Nazlı Ilıcak 01 Ocak 1970
Limak'ın sahibi Nihat Özdemir, Sabah ve atv'ye 100 milyon doları borç verdiğini, buna mukabil, Kalyoncu'ya ait bir inşaattaki hisseleri aldığını söyledi. Böylece "havuz" iddiası çöktü mü? Sanmam. Çünkü elde tapeler var. Hâkim izniyle dinlenen telefon kayıtlarında, müteahhitlerin nasıl zorlandığı ortaya çıkıyor. Her şey, Tayyip Erdoğan'ın 21 Temmuz 2013'te Cemal Kalyoncu'yu evine çağırmasıyla başlıyor. Sonraki konuşmalarda devreye Binali Yıldırım'ın girdiği anlaşılıyor. Müteahhitler seve seve vermemiş o parayı. Kimi tansiyon hapı içmiş, kimisinin yüzü simsiyah olmuş. Küfür kıyamet...
*3 Eylül 2013'te, Mehmet Cengiz, Nihat Özdemir, Hayrettin Özaltın, Adnan Çebi, Ankara Ahlatlıbel Sosyal Tesisleri'nde bakanla bir araya geliyor. Daha sonra bu görüşme üzerine aralarında konuşuyorlar:
Hayrettin Özaltın: Adnan'ı görmedin mi akşam simsiyah olmuştu.
Hayrettin Özaltın da o gece uyuyamadığını, 2 tane hap aldığını söylüyor. Mehmet Cengiz, Özaltın'a "Biz alıştık, birkaç hafta sonra gayet normal karşılarsın sen de" diyor.
*Mehmet Cengiz ile Nihat Özdemir görüşmesinden:
Nihat Özdemir: Ya ben var ya ben cenaze gibiyim. Eve geldim. Hanımın falan kimsenin yüzüne bakmadan yatağa girdim. Sabah uyandım. Benim burama kadar geldi ya... Ben yarın bakana işte bitireyim ki, diyeyim ki bitirdim diyeceğim. Yarın beni çağıracak.

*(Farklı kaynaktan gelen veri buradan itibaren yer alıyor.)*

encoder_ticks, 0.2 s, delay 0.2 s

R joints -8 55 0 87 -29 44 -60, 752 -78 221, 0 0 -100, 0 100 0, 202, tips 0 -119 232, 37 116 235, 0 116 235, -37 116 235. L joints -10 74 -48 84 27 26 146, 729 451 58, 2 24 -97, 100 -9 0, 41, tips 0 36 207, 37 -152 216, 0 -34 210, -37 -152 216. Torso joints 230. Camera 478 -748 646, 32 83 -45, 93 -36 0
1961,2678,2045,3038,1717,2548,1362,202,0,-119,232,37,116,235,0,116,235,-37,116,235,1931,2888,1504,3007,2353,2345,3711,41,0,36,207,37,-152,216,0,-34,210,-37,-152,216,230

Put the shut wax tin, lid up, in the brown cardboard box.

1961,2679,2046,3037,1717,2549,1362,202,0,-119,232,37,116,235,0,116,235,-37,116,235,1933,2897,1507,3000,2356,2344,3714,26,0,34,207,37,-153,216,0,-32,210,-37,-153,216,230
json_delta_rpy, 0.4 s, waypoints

*Mehmet Cengiz ile Hayrettin Özaltın görüşmesinden:
Hayrettin Özaltın: 30 diyorlardı, 20'ye dedim. Ancak fit edebildim. Öyle demek zorundaydım biliyor musun?
*Celal Koloğlu ile Mehmet Cengiz görüşmesinden:
Celal Koloğlu: Görüştüm abi, görüştüm de kafam karmakarışık oldu. Nasıl bir plan yapacaksak, beyefendi bana görev verdi diyor... Bana görev verdi, ben halledeceğim diyor. (Bakanı kastediyor.)

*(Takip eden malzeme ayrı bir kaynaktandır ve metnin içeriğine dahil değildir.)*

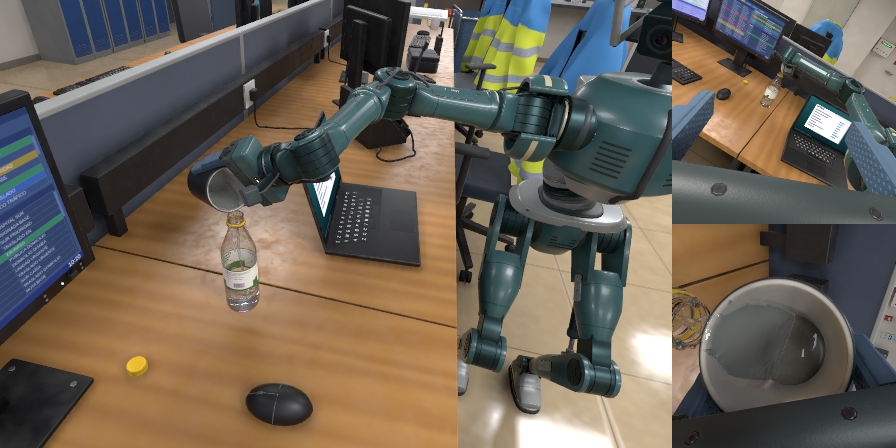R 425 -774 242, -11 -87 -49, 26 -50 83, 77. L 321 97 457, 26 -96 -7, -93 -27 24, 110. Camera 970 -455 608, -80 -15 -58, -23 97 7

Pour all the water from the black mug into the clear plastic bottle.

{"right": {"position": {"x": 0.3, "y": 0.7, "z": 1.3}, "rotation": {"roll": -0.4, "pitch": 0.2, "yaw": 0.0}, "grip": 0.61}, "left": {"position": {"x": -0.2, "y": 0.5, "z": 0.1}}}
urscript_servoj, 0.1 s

*Mehmet Cengiz ile Hayrettin Özaltın görüşmesi:
Mehmet Cengiz: Adnan'ınki fazla oldu ya konuştuk sonra.
Hayretin Özaltın: Adnan ne diyor?
Cengiz: Burnundan soluyor. Neyse bir kadeh rakı içirdim ona.
Özaltın: Ya bana da fazla oldu.
Cengiz: (Küfür ediyor) Aslında Adnan'ınki 20, seninkinin 30 olması lâzım doğrusu bu. Ben adalet için konuşuyorum...

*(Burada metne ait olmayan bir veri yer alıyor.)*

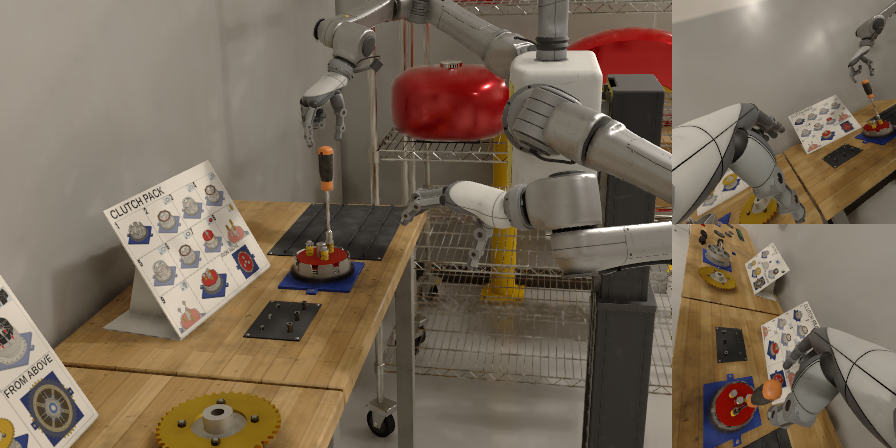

Özaltın: Adnan'la beraberdik cumartesi-pazar "üf üf" diye derin nefes alıyor.
Cengiz: Hepimizin durumu ondan b.k Ne yapsak?
Latif Topbaş'ın misafirperverliği!
İspanya Başbakanı Mariano Rajoy ile müştereken yaptığı basın toplantısında, Zaman Gazetesi muhabiri Ahmet Dönmez, kimsenin cesaret edemediği soruları Erdoğan'a sordu. Erdoğan'ın verdiği cevaplar beni tatmin etmedi.
Meselâ Urla'daki villaları anlatırken, "Şahsımla ilgili değil" dedi. Oysa buharlaşan iddianamede, villaların Erdoğan ailesine aidiyetini gösteren cümleler var. Sözgelimi, "arkalı önlü iki villa, araya bir havuz yapılacak ama ikinci kattan görülmeyecek, yatak odalarının üzerinde iki tuvalet olacak vs." gibi.
"...Annemle konuştum, evlerin biri daha önde, biri daha arkada olanını seçtik. Havuz da, aynen burada çizdiğiniz gibi birinin arkasında... Yanına bir set çekilir diye konuştuk; gerektiği zaman perdelemek için... O perde kaç metre olur onu bir öğrenebilsek... Evin ikinci katından gözükmesin havuz..."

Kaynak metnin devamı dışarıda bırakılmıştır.